When product-led growth fails
If you stumble upon Twitter’s marketing rabbit hole, there’s a buzzword you’re guaranteed to see thrown around: product-led growth. Idolized as the growth 2.0 framework for startups, it’s creating its own industry of tools, jobs, and lingo.
Except product-led growth is not meant for most startups. I’ll explain why.
Before we dive in — What is Product-led growth (PLG)?
Product-led growth, pioneered by startups like Dropbox, is the framework of turning your product into an acquisition, activation, and retention driver. Oftentimes it’s implemented as a self-serve free trial or freemium model.
What implementing PLG can look like:
Removing gates to signup for your product
Letting users upgrade themselves
Creating referral loops to drive acquisition
Scalability becomes your best friend. You’re removing yourself as much from the equation, letting your product literally sell itself.
There’s a ton of benefits to product-led growth too. It removes friction from delivering value and is typically much more scalable for user acquisition.
Why shouldn’t every startup do PLG then?
It’s oftentimes not about what startups are built for PLG, but rather when a startup is ready for PLG.

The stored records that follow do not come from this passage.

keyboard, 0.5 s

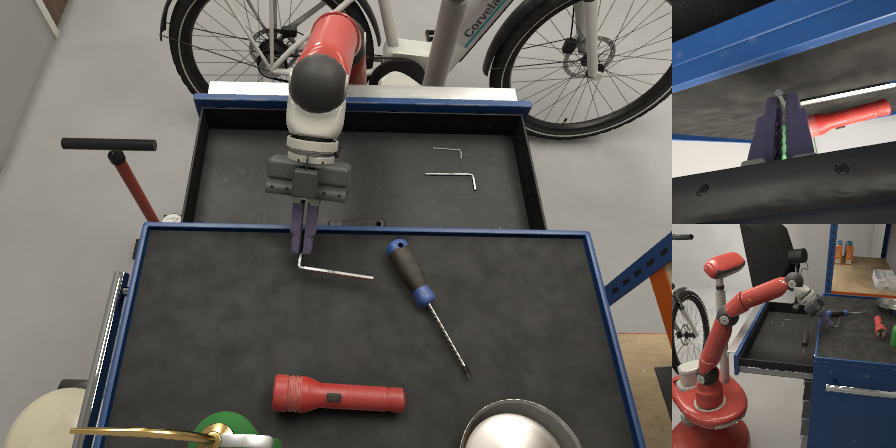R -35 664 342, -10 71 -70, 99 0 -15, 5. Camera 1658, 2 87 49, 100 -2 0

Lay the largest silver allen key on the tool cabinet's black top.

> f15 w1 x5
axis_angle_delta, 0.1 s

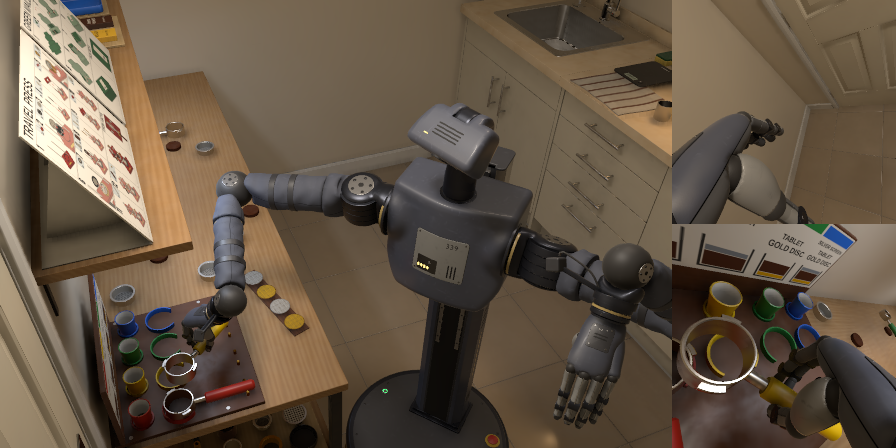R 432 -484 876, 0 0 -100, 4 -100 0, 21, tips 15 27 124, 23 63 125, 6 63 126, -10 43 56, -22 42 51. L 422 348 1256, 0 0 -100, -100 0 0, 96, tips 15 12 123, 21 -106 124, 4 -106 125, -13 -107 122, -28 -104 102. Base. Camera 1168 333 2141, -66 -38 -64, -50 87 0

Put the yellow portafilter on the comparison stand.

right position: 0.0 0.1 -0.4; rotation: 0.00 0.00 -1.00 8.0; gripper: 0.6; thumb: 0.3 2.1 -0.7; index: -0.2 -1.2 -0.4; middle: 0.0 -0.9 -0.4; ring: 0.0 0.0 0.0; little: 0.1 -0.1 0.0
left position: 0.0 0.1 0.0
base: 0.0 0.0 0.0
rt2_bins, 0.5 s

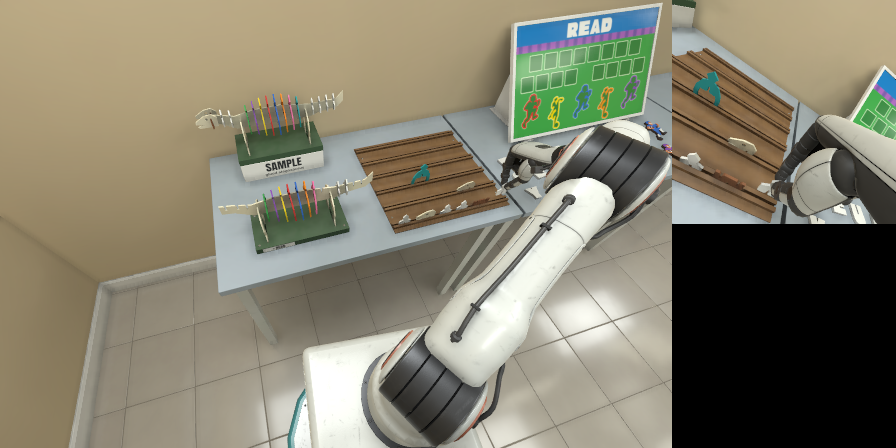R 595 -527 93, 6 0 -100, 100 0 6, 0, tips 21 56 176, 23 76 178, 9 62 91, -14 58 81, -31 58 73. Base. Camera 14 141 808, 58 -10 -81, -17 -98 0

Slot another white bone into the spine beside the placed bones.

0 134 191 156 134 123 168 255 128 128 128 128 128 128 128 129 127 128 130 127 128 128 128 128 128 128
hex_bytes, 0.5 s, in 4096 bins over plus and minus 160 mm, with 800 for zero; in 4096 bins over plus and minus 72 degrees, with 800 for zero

Switching to PLG builds a barrier between you and customers. For startups, this is dangerous.
To become product-led, you need to make a ton of assumptions:
Who wants to use your product
Why they want to use your product
How much they’re willing to pay
... And so on.
It’s a lot of assumptions if you haven’t validated your product-market fit. As someone who runs marketing for a B2B startup, I can’t imagine at our stage removing myself from sales and marketing process.
Onboarding calls are how we learn and iterate our product, marketing, and sales. Every new lead is an opportunity to pitch new features, share a (hundredth) iteration of our pricing, and learn how to activate different segments of users.
How do you start implementing PLG?
Start by validating and automating your sales process, then move up the funnel. It’s an effective bottom-up approach to product-led growth.
The goal is to see how effectively you can remove yourself from the sales process of your product (typically the hardest). If you can validate a self-serve alternative, then it’s worth moving up-funnel to remove other frictions:
Ungate your product signup access
Replace onboarding calls with in-app onboarding flows
Turn customer touchpoints into automated campaigns
Think of it like running an experiment. Changing too many variables leaves no room for validating hypotheses.
Iterate, automate, and validate each step of the funnel at a time.
Don’t be discouraged
You may find that certain steps of your funnel have higher conversion done manually- and that’s okay.
The Twitter and venture capital-sphere have anecdotally glorified product-led as a one-size-fits-all solution. It’s not.
In fact, most of the largest product-led companies weren’t always product-led. They reached product-market fit and scaled through sales-led growth before rewiring their model.
Choosing PLG ultimately depends on your product’s complexity, customer persona, sales cycle, and growth goals.
Thanks for reading! Fun fact: Snails can take naps lasting up to 3 years.